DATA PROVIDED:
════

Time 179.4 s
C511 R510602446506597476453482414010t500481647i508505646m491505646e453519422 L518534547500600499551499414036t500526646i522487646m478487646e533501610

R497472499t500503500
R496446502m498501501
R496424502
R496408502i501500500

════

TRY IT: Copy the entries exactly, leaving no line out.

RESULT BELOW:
Time 179.4 s
C511 R510602446506597476453482414010t500481647i508505646m491505646e453519422 L518534547500600499551499414036t500526646i522487646m478487646e533501610

R497472499t500503500
R496446502m498501501
R496424502
R496408502i501500500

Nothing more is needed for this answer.